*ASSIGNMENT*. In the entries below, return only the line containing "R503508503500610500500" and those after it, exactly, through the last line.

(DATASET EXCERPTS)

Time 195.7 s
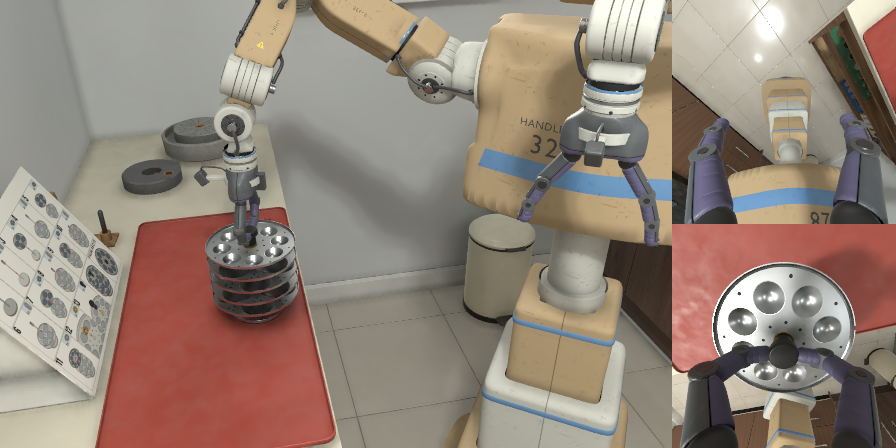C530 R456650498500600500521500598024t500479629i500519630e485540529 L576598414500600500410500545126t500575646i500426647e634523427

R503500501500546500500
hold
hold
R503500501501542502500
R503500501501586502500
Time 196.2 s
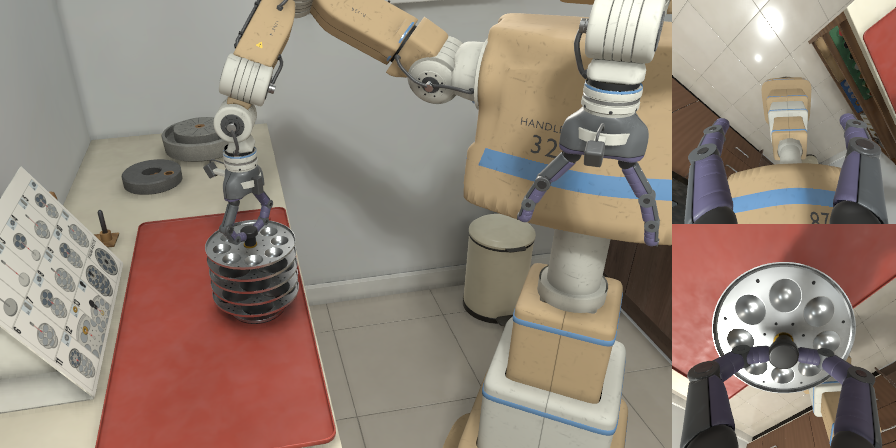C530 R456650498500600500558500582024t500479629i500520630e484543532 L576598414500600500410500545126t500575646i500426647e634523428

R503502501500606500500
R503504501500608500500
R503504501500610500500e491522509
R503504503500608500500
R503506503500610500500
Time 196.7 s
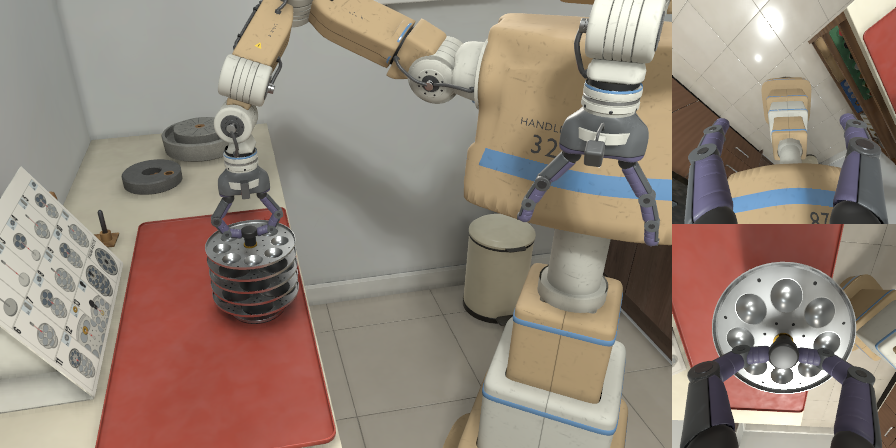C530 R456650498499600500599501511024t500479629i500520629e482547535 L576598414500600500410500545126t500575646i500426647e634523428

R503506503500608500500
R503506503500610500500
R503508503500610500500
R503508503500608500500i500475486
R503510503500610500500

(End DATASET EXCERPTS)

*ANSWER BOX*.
R503508503500610500500
R503508503500608500500i500475486
R503510503500610500500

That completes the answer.